One of the most problematic issues in human relationships and communication is our perceived differences. That may seem like an obvious remark, one that invites no further discussion. However, when we examine how we relate to one another, we can see that our similarities and commonalities are often sidelined or ignored. Instead, we defend our position or opinion. We argue we’re right or our way is the only way. The reality of the things we have in common and the enormity of our similarities are often lost to our egos.
Evidence is everywhere. From the meeting of a municipal committee to a meeting at the United Nations, while the stakes may vary, the underlying dynamics are shockingly similar.
How is it that, as a species with obviously common origin (whether you believe in creation or evolution), we have become so isolated in our individual perceptions of reality? Clearly this is a very complex anthropological and philosophical issue. Perhaps we can look at it in terms that can apply to our daily interactions.

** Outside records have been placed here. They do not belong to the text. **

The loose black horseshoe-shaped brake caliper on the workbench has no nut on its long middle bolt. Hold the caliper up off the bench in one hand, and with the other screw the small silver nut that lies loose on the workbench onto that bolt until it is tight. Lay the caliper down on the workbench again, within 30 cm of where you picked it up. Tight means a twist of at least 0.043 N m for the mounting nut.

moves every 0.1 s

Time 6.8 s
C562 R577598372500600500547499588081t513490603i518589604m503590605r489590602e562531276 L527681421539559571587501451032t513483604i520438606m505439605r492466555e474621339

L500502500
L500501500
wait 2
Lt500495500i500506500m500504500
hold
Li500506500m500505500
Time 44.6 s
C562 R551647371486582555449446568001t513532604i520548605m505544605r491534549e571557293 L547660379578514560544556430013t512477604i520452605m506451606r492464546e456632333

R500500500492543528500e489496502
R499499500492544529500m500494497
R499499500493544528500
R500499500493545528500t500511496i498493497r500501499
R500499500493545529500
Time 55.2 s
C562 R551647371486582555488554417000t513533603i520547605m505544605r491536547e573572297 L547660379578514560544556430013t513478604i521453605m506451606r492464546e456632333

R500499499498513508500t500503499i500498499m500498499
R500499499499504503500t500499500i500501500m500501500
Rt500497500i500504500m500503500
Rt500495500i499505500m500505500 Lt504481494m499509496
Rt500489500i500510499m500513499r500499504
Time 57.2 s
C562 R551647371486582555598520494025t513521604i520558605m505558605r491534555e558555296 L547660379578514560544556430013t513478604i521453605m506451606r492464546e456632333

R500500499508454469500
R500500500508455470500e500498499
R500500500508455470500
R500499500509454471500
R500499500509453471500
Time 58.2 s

When we consider our moment to moment experience is created by our thinking and much of what we think is a product of our upbringing . . . our families, our church, our ethnicity . . . we can begin to see how we’ve developed individual world views or “separate realities”. It’d be impossible to imagine it otherwise. Even in one family we can encounter very different impressions of the same event. It sometimes would seem siblings had different parents, judging from their description of “Mom and Dad”.
How can we get past our perceived differences? How can we find our shared commonalities? A few possibilities come to mind.
First, coming back to the idea of a thought-created reality, perhaps we could take our thinking (i.e. our opinion) less seriously and personally. We could begin to let go of our attachment to the outcome.
Next, we could become more curious about the other person’s state of mind and perspective. When curiosity is our stance, we move into deeper listening and become less judgmental.
Finally, when we’re taking our own thinking less personally and are curious about another’s perception of an issue or event (their reality) we’re able to access our deeper wisdom and compassion. From this place of non-judgment we’re better able to see the individual’s innate health and to have faith in its existence in every human being.
What a different experience we’d have if we approached each other’s differences with curiosity rather than conflict, with compassion rather than judgment. Recognizing that the source of our discomfort and anxiety about differences is simply the product of our own insecure thinking, we are free to explore and learn from our differences. Maybe even to celebrate them. What a difference!